Decidí tomar el subte. Con esta atmósfera tan pesada no cuenta la diferencia. Caminé hasta Catedral para tomar la línea “D” rumbo a Palermo. Algo en mí, reclamaba pasear por los lagos tapados de algas, especialmente en el sector frente al viejo Museo Sívori.
Resultó duro el descenso, mi maldito cacharro empañado y el humo denso cubriendo todo el túnel hasta el andén, dificultaban la tarea. Parado en la columna estaba el negro Still tocando blues. Un delirante con sonda nasal pues no tenía para más, que tocaba y cantaba blues del Mississippi tosiendo por la picazón del caldo contaminante. Los ordinarios parlantes externos  transmitían un sonido metálico y chirriante, semejante a las viejas grabaciones cilíndricas del principio de los tiempos.
Al llegar el gusano metálico, la horda chocó como en las batallas medievales contra los que pugnaban por descender. El ruido de los cascos y los rebotes nos asemejaban a robots torpes girando sin sentido, dando topetazos una y otra vez.
Cuando al fin la lata de sardinas se acomodó, las manos cuidaban bolsillos y los hilófonos, el nuevo chiche tecnológico que reemplazó a los viejos celulares.

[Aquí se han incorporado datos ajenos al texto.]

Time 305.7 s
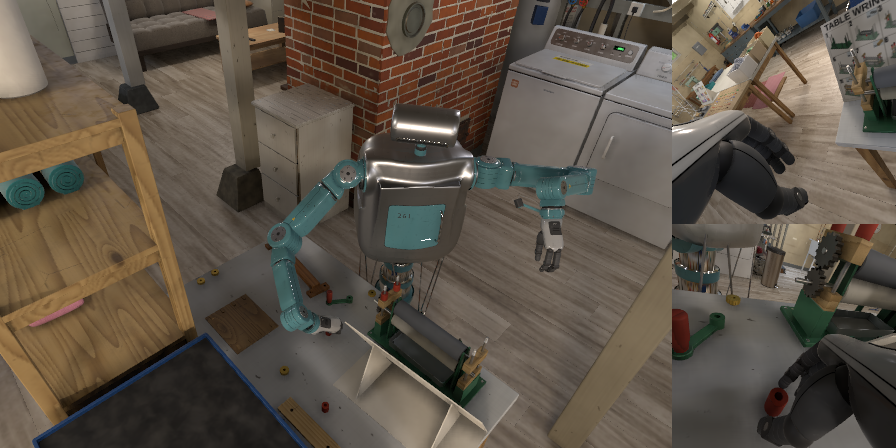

Era una versión ultra delgada de una fibra transmisora – receptora de datos, para hablar, ver videos, conectarse a la red, obtener geo localizaciones y fundamentalmente convertirse en un zombi. Las habilidades sociales sucumbieron ante la contaminación, el índice UV, los grupos que atacaban en modo piraña y los sicarios extranjeros que con demasiada frecuencia, eliminaban su objetivo y unos cuantos inocentes que se atravesaban en el medio de sus balas láser.
El hilófono remedaba al viejo hilo que unía vasitos de yogur, pero digital. Sólo que “el vasito de yogurt” era un gigantesco y legendario servidor ubicado a kilómetros de profundidad para conectar todos los hilos. Uno podía, agregando pequeños accesorios, escuchar música, realizar y recibir llamadas, enchufarse a tomas públicas para abonar el transporte o pagar sus cuentas, cobrar el magro salario o conectarlos a plastibooks, las flexibles computadoras personales con medidas similares a las de una antigua hoja A4. Por allí pasaba todo. 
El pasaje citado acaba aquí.